Discover the Story Behind a Legendary Exposé of the Brutality of the Soviet Union
Published on this day in 1973, “The Gulag Archipelago” drew on Russian writer Aleksandr Solzhenitsyn’s experiences as a political dissident in a prison camp, but it left him deported and stateless for the next two decades
By 1973, Aleksandr Solzhenitsyn was already “Russia’s pre‐eminent living writer,” according to the New York Times. His novels, including One Day in the Life of Ivan Denisovich, were well regarded, especially in the West. He had even won the 1970 Nobel Prize for Literature for “the ethical force with which he has pursued the indispensable traditions of Russian literature.”
But The Gulag Archipelago, published on December 28, 1973, by YMCA-Press in Paris, stood alone. Solzhenitsyn called it his “main” work, threading personal experience, history and literature into a sprawling 300,000-word narrative of Soviet prison camps. His broaching of this taboo topic, however, came at a great personal cost.
Solzhenitsyn’s troubles with Soviet authorities began in 1945. He was a member of the Soviet Army at the time, stationed in East Prussia as World War II drew to a close. Agents from Smersh, a Soviet spy agency, arrested the 26-year-old, who had been decorated for heroism in battle and was at the time a loyal Communist Party member, because he referred to Joseph Stalin disrespectfully in a letter to an old friend.
A court sentenced him to eight years in the constellation of brutal prison camps across the Soviet Union that he later called the “gulag archipelago.”
“This Archipelago crisscrossed and patterned that other country within which it was located, like a gigantic patchwork, cutting into its cities, hovering over its streets,” Solzhenitsyn wrote in the preface to The Gulag Archipelago, which he composed between 1958 and 1968. “Yet there were many who did not even guess at its presence and many, many others who had heard something vague. And only those who had been there knew the whole truth.”

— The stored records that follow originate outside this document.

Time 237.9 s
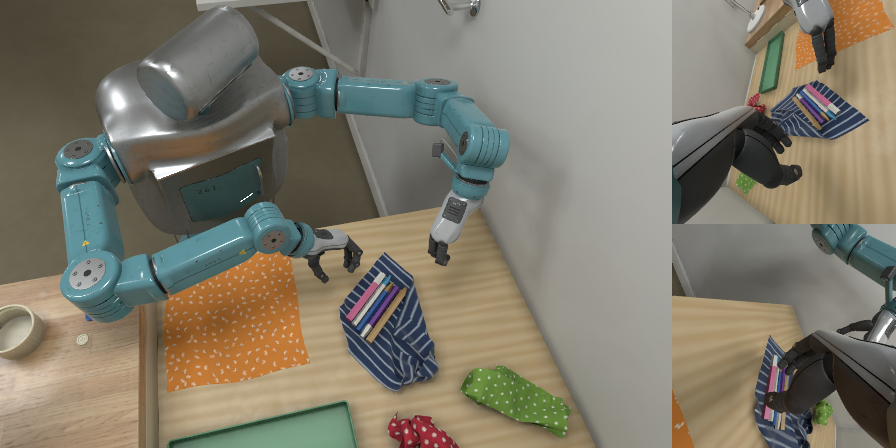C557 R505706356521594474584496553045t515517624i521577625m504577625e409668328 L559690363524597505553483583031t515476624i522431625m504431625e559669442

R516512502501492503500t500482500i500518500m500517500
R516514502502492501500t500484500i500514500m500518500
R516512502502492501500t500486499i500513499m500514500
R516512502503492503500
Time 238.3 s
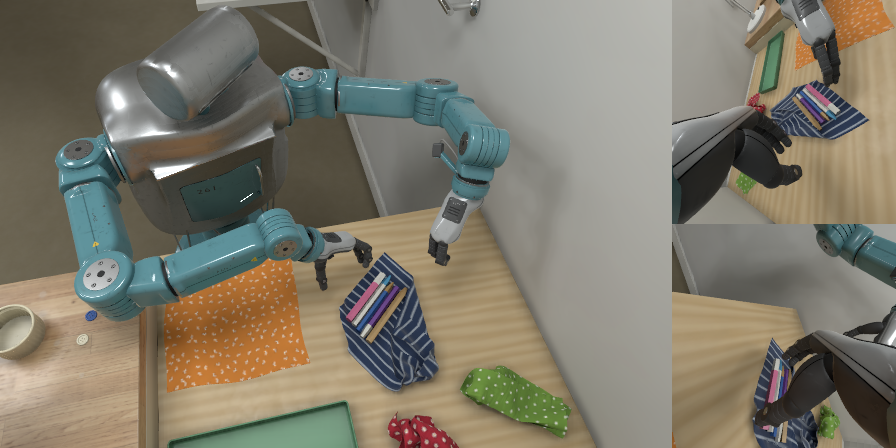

As Solzhenitsyn suggested, writing about the gulag system was verboten in large part because Soviet authorities sought to deny or obfuscate its very existence. Forced labor camps in the Soviet Union began in 1919 under Vladimir Lenin, but their population ballooned into the millions when Stalin rose to power. Under Stalin, more and more intellectuals, dissidents, prisoners of war, rich farmers and innocent people were persecuted, arrested and purged.
In the three-volume book, Solzhenitsyn offered a sweeping story of the Soviet prison system—from arrest to torture, execution, starvation and long hours of toil in the camps. He drew from his personal experience and interviews with hundreds of survivors. The New York Times called the text “a heroic accomplishment.”
Its official reception in the Soviet Union, however, was less enthusiastic due to Solzhenitsyn’s argument that the gulag system was not just an aberration under Stalin, but embedded deep in the rotting core of Soviet ideology.
In the aftermath of The Gulag Archipelago’s publication, Solzhenitsyn was deported from the USSR and stripped of his citizenship. At first he went to West Germany and stayed with leading postwar German author Heinrich Böll. After brief stints in Zurich and Canada, he and his family settled in Cavendish, a village in rural Vermont. In exile—yet close to Dartmouth College’s extensive library—the author labored away on his epic multi-volume novel about the Russian Revolution, The Red Wheel.
Solzhenitsyn’s exploration and critique of Soviet history and authoritarian power never ceased. Neither did his desire to return home from an long exile that began with his arrest in 1945—the moment when, he wrote, “the gate behind us, the gate to our past life, is slammed shut once and for all.”